I find it especially odd because in order to get to the problematic content, a user has to modify the game’s programming to use the game in an unintended way. It’s like locking up all the Barbie dolls because it was discovered that twelve year-old girls were stripping Barbie and Ken naked and having them perform simulated sex acts when mom wasn’t looking. And trust me, every single girl in America did exactly this. That’s assuming they even had a Ken doll and Barbie wasn’t having incestuous, lesbian sex with Skipper instead.

If that last sentence can’t get me some Google traffic, nothing can.

Which is really my whole point. The world has changed, people, and some of you haven’t noticed. I don’t know if it’s better or worse, but it is changed fundamentally and forever.

Why on earth would anyone care that you can go to a lot of trouble to get odd-looking, topless characters in a game, when the simplest Google search for “boobs" will get you much, much, much, much, much more explicit content (much). Forget searching for “farm sluts".

Comedians like Lenny Bruce and George Carlin used to get arrested for using “foul language,í¢â‚¬? while these days South Park can use the word “shit" 162 times in a single episode, and nobody blinks an eye. So now Oblivion can only be bought by adults 18 or older? That puts the game in the exact same "harmful" category as cigarettes, shotguns, and transvestite midget porn (sorry, you'll have to google that one yourself), and that's just plain stupid.
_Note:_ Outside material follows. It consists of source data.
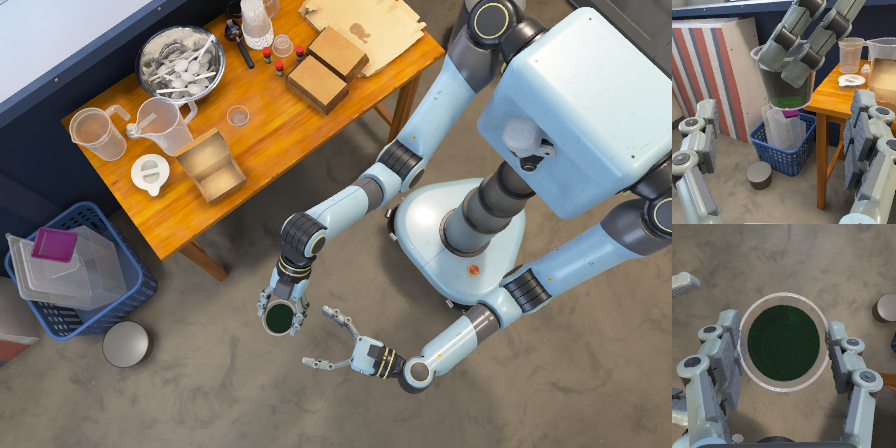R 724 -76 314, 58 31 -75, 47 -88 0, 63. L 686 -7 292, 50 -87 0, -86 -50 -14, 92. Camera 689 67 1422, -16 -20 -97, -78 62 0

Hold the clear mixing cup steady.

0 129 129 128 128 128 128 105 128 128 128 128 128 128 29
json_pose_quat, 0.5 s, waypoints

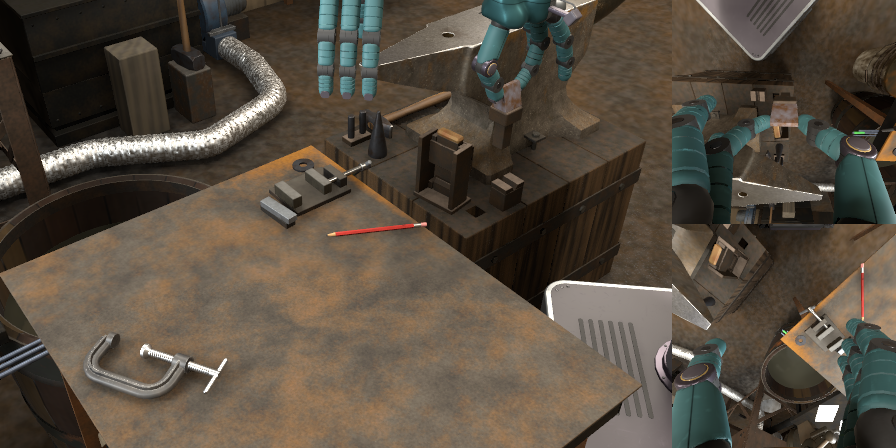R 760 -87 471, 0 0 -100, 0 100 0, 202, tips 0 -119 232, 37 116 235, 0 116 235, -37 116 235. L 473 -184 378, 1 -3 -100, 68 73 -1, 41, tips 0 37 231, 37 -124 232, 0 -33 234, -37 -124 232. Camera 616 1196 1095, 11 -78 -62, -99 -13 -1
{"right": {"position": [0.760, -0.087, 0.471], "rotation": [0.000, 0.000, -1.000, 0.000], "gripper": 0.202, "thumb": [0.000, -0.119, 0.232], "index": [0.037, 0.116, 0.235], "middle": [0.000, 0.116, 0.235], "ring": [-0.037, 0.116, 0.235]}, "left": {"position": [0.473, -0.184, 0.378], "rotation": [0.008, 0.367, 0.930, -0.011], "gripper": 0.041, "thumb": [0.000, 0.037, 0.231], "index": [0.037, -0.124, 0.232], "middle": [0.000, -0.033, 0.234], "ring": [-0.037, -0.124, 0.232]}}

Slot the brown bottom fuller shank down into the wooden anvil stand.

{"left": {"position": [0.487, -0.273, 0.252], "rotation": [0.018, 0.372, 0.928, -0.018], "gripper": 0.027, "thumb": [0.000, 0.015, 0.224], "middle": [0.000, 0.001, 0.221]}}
Exactly who are we protecting here, and from what?

In a decade or two, ratings boards like the ESRB and the MPAA will be totally obsolete. Useless. As ridiculous as having a sculpture ratings board to make sure kids can’t see Michelangelo’s statue of David. Meanwhile, it looks like we have to put up with some more knee-jerk, reactionary crap and the ESRB has to kowtow to it in order to stay in business.

As for me? I’m gonna get back to playing with my Barbie dolls.